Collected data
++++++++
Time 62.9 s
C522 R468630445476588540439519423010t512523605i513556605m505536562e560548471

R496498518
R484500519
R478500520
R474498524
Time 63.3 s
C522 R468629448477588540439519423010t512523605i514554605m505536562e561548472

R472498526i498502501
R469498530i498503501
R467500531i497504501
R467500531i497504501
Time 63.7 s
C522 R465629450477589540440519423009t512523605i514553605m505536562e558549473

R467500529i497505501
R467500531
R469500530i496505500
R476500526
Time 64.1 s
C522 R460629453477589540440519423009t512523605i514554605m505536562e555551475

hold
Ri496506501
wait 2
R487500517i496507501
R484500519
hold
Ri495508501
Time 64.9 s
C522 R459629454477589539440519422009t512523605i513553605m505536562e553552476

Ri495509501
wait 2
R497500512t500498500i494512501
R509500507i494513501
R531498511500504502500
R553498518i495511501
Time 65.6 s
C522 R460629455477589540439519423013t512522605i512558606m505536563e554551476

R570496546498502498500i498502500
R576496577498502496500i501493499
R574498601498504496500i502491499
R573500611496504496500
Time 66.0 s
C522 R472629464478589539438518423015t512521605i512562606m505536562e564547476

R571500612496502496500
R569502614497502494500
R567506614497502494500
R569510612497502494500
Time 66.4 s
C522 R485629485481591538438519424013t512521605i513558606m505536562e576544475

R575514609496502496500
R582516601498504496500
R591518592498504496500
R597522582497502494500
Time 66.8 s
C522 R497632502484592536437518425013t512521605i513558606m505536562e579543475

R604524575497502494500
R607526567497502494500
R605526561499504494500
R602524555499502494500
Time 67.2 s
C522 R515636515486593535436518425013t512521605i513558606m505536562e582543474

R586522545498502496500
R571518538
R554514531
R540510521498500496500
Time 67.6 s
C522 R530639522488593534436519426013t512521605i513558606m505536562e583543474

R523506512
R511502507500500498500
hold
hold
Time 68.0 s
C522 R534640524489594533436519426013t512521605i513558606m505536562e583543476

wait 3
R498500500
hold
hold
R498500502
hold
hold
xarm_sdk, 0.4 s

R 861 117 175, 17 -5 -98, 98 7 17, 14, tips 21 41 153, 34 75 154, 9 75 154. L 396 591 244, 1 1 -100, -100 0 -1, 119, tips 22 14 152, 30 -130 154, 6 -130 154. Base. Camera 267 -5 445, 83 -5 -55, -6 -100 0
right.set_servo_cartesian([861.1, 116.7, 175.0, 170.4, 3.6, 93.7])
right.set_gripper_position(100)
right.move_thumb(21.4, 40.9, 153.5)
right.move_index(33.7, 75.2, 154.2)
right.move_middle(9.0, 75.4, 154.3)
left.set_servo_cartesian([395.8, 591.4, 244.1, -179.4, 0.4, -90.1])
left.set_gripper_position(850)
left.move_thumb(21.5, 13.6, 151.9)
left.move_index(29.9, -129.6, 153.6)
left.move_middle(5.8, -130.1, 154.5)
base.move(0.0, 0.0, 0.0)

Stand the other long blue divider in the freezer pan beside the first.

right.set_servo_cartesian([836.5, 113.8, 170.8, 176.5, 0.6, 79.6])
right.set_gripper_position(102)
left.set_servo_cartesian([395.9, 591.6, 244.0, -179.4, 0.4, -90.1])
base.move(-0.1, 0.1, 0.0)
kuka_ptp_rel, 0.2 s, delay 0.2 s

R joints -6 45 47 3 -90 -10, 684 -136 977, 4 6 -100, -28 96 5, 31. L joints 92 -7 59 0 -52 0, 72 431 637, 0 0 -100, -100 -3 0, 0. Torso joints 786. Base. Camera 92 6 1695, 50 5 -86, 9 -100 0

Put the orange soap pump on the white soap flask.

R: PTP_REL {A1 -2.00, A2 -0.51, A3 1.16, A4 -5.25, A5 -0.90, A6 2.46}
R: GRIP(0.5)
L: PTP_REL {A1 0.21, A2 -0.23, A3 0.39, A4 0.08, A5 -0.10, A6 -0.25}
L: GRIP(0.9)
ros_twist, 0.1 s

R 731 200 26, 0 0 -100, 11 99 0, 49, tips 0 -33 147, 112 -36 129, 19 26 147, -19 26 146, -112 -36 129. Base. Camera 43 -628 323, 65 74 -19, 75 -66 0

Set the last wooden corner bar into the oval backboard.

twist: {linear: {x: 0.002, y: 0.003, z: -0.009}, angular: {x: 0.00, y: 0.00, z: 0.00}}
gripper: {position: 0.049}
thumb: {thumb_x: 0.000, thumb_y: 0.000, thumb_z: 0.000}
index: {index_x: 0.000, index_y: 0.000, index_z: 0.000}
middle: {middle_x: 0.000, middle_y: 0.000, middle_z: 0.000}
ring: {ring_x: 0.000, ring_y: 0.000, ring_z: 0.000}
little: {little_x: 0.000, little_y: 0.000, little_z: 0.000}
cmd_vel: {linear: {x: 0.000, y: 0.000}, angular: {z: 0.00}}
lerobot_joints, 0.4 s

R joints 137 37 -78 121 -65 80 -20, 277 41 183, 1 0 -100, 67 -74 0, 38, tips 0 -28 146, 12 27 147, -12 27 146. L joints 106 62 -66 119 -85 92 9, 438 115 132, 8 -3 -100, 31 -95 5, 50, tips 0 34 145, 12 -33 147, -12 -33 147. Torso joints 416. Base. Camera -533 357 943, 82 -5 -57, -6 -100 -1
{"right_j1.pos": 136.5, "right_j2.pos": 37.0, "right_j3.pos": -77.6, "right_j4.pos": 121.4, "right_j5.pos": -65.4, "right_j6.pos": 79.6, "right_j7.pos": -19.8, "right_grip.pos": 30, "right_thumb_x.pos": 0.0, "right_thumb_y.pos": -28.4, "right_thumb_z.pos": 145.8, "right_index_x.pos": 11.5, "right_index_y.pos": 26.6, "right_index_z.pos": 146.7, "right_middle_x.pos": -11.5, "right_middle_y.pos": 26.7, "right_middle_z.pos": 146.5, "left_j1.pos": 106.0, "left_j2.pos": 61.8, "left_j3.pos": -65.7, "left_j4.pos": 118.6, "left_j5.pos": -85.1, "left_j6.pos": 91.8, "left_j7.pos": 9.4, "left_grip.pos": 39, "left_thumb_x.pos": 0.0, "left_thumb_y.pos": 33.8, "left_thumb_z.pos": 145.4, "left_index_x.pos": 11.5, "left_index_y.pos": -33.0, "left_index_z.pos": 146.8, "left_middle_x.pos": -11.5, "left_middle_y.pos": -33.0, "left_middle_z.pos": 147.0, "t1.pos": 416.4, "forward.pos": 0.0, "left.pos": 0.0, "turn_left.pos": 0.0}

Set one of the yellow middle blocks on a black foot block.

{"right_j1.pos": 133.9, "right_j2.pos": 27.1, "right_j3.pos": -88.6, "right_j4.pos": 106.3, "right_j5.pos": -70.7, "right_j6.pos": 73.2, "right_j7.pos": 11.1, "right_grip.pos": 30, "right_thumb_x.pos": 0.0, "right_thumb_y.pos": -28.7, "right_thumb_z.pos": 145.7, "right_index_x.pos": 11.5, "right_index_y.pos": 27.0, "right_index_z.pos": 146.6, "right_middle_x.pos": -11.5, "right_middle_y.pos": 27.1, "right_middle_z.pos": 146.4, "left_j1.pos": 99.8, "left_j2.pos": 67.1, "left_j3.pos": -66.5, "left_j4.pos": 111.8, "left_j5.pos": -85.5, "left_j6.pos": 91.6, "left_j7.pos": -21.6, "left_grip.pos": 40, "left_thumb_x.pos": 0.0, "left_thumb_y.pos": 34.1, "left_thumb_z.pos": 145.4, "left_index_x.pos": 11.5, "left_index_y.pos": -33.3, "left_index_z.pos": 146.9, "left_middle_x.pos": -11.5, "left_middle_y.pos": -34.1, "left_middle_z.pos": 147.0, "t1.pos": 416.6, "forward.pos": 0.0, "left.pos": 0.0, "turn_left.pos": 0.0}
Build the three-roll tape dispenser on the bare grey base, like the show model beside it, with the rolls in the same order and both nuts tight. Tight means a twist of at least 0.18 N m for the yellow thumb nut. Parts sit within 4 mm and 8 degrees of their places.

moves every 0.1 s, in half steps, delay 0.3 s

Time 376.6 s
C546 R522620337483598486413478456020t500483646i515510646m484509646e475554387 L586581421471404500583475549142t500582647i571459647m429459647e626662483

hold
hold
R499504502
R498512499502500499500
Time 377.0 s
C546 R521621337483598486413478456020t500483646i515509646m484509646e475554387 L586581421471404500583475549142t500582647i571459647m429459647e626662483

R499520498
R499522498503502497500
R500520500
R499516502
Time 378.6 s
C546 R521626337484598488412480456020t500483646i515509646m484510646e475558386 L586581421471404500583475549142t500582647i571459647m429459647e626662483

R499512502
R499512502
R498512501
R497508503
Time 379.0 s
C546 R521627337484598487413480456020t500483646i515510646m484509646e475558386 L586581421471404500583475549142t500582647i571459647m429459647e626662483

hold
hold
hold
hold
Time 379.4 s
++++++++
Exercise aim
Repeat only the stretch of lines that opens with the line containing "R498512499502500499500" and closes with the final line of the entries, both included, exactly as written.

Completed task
R498512499502500499500
Time 377.0 s
C546 R521621337483598486413478456020t500483646i515509646m484509646e475554387 L586581421471404500583475549142t500582647i571459647m429459647e626662483

R499520498
R499522498503502497500
R500520500
R499516502
Time 378.6 s
C546 R521626337484598488412480456020t500483646i515509646m484510646e475558386 L586581421471404500583475549142t500582647i571459647m429459647e626662483

R499512502
R499512502
R498512501
R497508503
Time 379.0 s
C546 R521627337484598487413480456020t500483646i515510646m484509646e475558386 L586581421471404500583475549142t500582647i571459647m429459647e626662483

hold
hold
hold
hold
Time 379.4 s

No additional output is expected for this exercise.